There are predictable steps to emotional healing when one has gotten to the point where they experience their partner as essentially bad/dangerous/impossible. This is a highly common attitude for couples in long term trouble. There are two common patterns. The first is the experience of the pursuer… commonly there is a sense that their partner is emotionally absent, checked out, not tuned in, essentially abandoning. For the avoider… their partner is seen as having a short fuse, readily escalates, and prone to dangerous anger, even rage. In both situations it is common that one or both partners end up in polarized dichotomous black/white thinking. This polarized thinking is triggered by repeated moments of feeling emotionally endangered. In this situation there is very little empathy and high fight/flight reactivity. In some important way the partner is not actually seen as a whole person… what is seen is a stereotype. And at many moments, the stereotype is experienced as absolutely real. Emotion focused therapy includes a very useful understanding of how to intervene and heal the emotional dance of this pattern between two partners. What I wish to do here is to describe the steps of interior psychological change that occur within each individual as they undergo this relationship healing. (to be cont)

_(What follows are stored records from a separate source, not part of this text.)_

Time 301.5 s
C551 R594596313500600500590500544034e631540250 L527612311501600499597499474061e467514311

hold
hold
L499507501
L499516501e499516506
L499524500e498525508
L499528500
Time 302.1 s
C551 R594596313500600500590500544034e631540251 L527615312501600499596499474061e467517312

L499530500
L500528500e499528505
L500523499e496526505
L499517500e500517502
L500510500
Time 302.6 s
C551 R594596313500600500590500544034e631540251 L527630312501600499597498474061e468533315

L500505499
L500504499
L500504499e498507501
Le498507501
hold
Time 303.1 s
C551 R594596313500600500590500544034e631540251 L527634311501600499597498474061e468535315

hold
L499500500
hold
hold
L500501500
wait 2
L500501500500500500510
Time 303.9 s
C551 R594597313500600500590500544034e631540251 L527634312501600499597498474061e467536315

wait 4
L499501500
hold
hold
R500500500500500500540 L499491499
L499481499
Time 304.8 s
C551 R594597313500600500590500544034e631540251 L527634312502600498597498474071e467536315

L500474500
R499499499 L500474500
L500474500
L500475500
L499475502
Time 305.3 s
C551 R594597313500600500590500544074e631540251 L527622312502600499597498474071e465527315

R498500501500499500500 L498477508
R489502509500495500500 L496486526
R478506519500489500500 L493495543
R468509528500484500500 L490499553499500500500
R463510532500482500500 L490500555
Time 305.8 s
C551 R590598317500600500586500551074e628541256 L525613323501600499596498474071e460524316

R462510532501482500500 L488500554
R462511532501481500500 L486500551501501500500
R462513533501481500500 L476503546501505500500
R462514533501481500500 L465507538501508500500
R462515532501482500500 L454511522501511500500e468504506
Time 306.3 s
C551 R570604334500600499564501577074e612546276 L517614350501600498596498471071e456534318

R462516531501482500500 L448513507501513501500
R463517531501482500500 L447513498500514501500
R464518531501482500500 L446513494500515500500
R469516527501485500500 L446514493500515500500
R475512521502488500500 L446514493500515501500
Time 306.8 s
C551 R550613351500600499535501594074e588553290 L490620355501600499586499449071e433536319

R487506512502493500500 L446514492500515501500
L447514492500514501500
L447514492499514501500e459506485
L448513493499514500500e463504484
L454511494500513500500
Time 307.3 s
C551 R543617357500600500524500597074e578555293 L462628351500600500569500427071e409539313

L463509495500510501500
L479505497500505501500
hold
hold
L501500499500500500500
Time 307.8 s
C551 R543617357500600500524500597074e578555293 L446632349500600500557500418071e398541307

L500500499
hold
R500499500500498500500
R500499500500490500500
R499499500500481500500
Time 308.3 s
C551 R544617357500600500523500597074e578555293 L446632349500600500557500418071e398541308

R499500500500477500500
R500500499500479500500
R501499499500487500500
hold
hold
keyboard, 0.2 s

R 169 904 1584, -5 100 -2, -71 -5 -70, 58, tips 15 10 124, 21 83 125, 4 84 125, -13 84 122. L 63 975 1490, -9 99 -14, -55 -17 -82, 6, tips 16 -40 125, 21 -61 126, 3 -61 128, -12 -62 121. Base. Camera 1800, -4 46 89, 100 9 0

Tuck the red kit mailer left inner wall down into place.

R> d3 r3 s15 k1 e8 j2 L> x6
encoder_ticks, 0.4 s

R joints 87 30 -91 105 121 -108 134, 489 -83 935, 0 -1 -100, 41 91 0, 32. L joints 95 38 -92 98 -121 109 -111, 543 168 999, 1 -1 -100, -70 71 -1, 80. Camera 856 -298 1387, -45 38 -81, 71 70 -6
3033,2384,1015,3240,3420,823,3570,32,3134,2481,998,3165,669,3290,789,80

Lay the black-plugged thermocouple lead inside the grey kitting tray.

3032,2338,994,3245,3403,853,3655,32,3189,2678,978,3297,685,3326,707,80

There are profound automatic responses that many of us form to protect ourselves from terrible pain inside that is commonly evoked in close relationship. And it is these profound automatic defensive/self-protective reactions that most threaten the success of eft couples work. It is the automatic responses that drive the negative cycle. The challenge is to hold the eft work together long enough to get to these underlying fundamental patterns; in essence, to get to the master negative cycle (and the mutual reactivities), that underlays all the varied instances of the negative cycle.
What I am trying to get at here is a way in which two people together trigger a kind of psychological autoimmune response to each other. So often these two people do not recognise this fundamental triggering, but only derivative negative cycles fed by the underlying autoimmune difficulty. Finally getting to the underlying negative cycle is hugely helpful in both defusing the negative cycles generally, but also opens the door to a greatly increased sense of intimacy.
This core negative cycle is often rooted in core personality differences in the couple… often opposite ways of coping and proceeding in the face of life challenges, different modus operandi in the world. These are differences that, if taken seriously early in a relationship, would threaten the ongoingness of the relationship. The couple, galvanized in love, often suppress full awareness of the differences in order to protect the relationship that each deeply desires to form a life around. That is, the suppression of the full awareness of the differences is in the interest of protecting and sustaining primary attachment. When in the course of successful eft therapy, when we finally arrive at these core differences that have forever undermined the couple, by that time enough attachment security has typically been established by working enough negative cycles, each in the marriage are generally able to explore the core negative cycle successfully, understanding that they can finally come to terms with the differences in this or that practical way, and without attributing terrible badness to each other. In a way, the couple has finally grown enough of a track record of security that the bogey man can finally be disarmed.
Shame destroys self-connection to feeling. This is my experience when shame gets the upper hand in my life. And this is what I observe in client after client… in marriages too.
As a therapist working with couples, I can often see how the whole dance could be different than it goes… but the couple, caught up in it, cannot see. I am just now considering, that it would be valuable to write down how we see that the dance could go and share this with the couple. And/or show them, by having them watch a portion of one of their videos, and doing gentle commentary about what would have made the interaction better, and how they might have avoided this instance of the negative cycle. This would all have to be done with positive reframing in order to prevent shaming. Among the benefits, this therapeutic action would make accessible a healthy vision to the couple of how they might evolve. Secondly, this would be another experience of the couple observing the negative cycle, but with the recognition that it requires only small changes to convert the negative to a positive cycle, that the challenge to get better is not huge but very reachable. All of this would require extra time and resources which are often not available, but this describes a therapeutic direction I would like to explore with couples.
At the end of it all, we all want some version of the same thing. To love and be loved. To be safe and secure. To be appreciated. To belong. To have a sense of positive status. To have positive self-esteem.
These traits are rooted in our biology. Their expression varies from culture to culture. And cultures pull for and emphasize different pieces of a common human picture.
And different life histories cover over and hide or distort these shared human qualities.